Scott stared out the window, up the street toward Brighton Avenue. “You gonna be okay?”
“Yeah.” No. “You?”
He snorted a mirthless little chuckle, and it occurred to her that maybe he was glad about Ben. Nobody to bail out now. No more Ben drama. Cass knew Scotty hated the drama more than he hated handing out money.
But Scott said, “He was my brother.” And his chin trembled. He blinked a couple of times, his blue-gray eyes shiny. Then he made his face go blank again. “You need anything? Groceries?”
“No, it’s okay.”
“I’m not giving you cash.”
“I didn’t ask for any.”
He nodded. Then he looked at her. Cass realized it had been a long time since Scotty had made actual eye contact with her.
“You take care of yourself,” he told her.
“You, too.”
“If you ever want seats or anything, let me know. I’ll leave them at the ticket window for you.”
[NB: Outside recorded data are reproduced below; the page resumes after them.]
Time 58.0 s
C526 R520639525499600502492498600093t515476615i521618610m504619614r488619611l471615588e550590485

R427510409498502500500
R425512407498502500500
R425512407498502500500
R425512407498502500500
“Thanks.” He’d been signed by the Red Sox two years before and had often gotten them tickets. Sometimes they’d loved sitting in the old park and screaming themselves hoarse when he got up to bat. More often than not, though, they’d scalped the tickets and gone drinking. Cass wondered if he knew.
When he pulled away, she stood on the sidewalk and watched his SUV accelerate. His brake lights went on at the end of the street. The black coat was so big she couldn’t wrap it tightly enough to keep the damp March wind from whisking up and licking at her skin. Scraps of auburn hair lashed at her face. But it seemed important somehow to wait. It was a small vigil she held as she watched those taillights, glowing red, like votive candles. A prayer for the passing of her life with Ben.
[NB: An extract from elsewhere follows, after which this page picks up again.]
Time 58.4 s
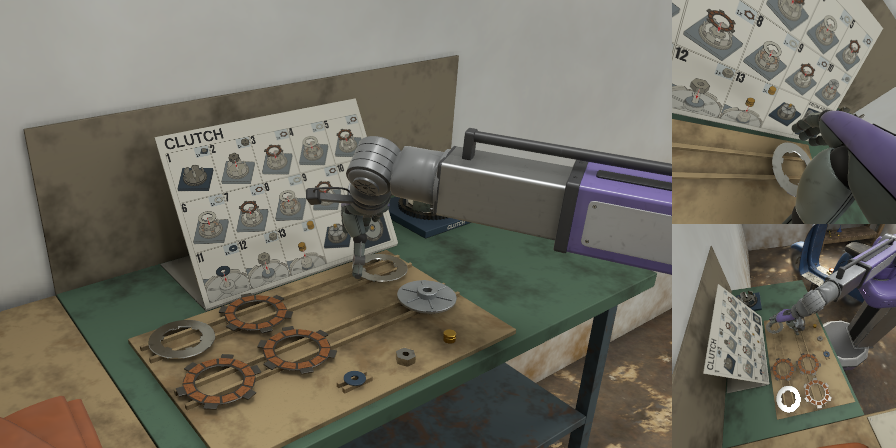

Scott’s SUV made a right turn. He was headed toward the Mass Pike, she guessed, west to that nice house she’d heard about, somewhere in the suburbs. Or maybe east to the airport to go back to spring training. Either way, that would be that.
Cass stumbled down the buckled flagstone path, around the back, and let herself into the basement. Her buzz dying, she focused only on getting to the half bottle of Seagram’s she’d left on the table a few hours before.